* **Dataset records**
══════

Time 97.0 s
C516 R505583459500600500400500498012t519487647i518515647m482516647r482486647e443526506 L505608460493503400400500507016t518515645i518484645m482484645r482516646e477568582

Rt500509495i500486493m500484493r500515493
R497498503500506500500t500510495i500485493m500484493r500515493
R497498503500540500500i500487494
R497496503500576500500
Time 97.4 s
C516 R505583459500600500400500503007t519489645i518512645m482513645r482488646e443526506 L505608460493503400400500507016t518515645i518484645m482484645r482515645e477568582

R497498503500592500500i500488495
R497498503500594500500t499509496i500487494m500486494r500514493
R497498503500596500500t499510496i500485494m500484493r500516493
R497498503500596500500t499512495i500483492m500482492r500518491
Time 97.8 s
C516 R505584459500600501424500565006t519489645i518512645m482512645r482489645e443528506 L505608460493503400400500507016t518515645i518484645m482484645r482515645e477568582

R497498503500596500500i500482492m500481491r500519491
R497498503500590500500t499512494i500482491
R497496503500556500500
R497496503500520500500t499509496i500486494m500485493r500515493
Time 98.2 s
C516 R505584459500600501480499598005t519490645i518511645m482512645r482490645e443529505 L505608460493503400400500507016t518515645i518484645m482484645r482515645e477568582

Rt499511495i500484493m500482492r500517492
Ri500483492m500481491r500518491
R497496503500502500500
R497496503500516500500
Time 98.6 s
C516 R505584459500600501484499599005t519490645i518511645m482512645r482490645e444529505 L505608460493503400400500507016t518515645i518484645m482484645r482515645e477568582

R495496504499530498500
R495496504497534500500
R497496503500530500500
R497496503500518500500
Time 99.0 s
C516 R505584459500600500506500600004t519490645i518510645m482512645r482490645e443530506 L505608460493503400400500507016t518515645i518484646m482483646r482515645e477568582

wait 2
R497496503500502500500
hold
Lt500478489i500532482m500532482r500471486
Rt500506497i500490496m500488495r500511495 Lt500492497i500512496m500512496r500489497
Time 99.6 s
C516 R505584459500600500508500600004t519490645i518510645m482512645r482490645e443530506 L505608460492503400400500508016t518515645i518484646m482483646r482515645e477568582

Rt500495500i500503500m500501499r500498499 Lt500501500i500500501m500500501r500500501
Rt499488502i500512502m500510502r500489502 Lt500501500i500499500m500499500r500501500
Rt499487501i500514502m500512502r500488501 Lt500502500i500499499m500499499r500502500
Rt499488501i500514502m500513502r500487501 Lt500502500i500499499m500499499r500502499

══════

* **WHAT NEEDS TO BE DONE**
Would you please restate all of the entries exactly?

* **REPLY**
Time 97.0 s
C516 R505583459500600500400500498012t519487647i518515647m482516647r482486647e443526506 L505608460493503400400500507016t518515645i518484645m482484645r482516646e477568582

Rt500509495i500486493m500484493r500515493
R497498503500506500500t500510495i500485493m500484493r500515493
R497498503500540500500i500487494
R497496503500576500500
Time 97.4 s
C516 R505583459500600500400500503007t519489645i518512645m482513645r482488646e443526506 L505608460493503400400500507016t518515645i518484645m482484645r482515645e477568582

R497498503500592500500i500488495
R497498503500594500500t499509496i500487494m500486494r500514493
R497498503500596500500t499510496i500485494m500484493r500516493
R497498503500596500500t499512495i500483492m500482492r500518491
Time 97.8 s
C516 R505584459500600501424500565006t519489645i518512645m482512645r482489645e443528506 L505608460493503400400500507016t518515645i518484645m482484645r482515645e477568582

R497498503500596500500i500482492m500481491r500519491
R497498503500590500500t499512494i500482491
R497496503500556500500
R497496503500520500500t499509496i500486494m500485493r500515493
Time 98.2 s
C516 R505584459500600501480499598005t519490645i518511645m482512645r482490645e443529505 L505608460493503400400500507016t518515645i518484645m482484645r482515645e477568582

Rt499511495i500484493m500482492r500517492
Ri500483492m500481491r500518491
R497496503500502500500
R497496503500516500500
Time 98.6 s
C516 R505584459500600501484499599005t519490645i518511645m482512645r482490645e444529505 L505608460493503400400500507016t518515645i518484645m482484645r482515645e477568582

R495496504499530498500
R495496504497534500500
R497496503500530500500
R497496503500518500500
Time 99.0 s
C516 R505584459500600500506500600004t519490645i518510645m482512645r482490645e443530506 L505608460493503400400500507016t518515645i518484646m482483646r482515645e477568582

wait 2
R497496503500502500500
hold
Lt500478489i500532482m500532482r500471486
Rt500506497i500490496m500488495r500511495 Lt500492497i500512496m500512496r500489497
Time 99.6 s
C516 R505584459500600500508500600004t519490645i518510645m482512645r482490645e443530506 L505608460492503400400500508016t518515645i518484646m482483646r482515645e477568582

Rt500495500i500503500m500501499r500498499 Lt500501500i500500501m500500501r500500501
Rt499488502i500512502m500510502r500489502 Lt500501500i500499500m500499500r500501500
Rt499487501i500514502m500512502r500488501 Lt500502500i500499499m500499499r500502500
Rt499488501i500514502m500513502r500487501 Lt500502500i500499499m500499499r500502499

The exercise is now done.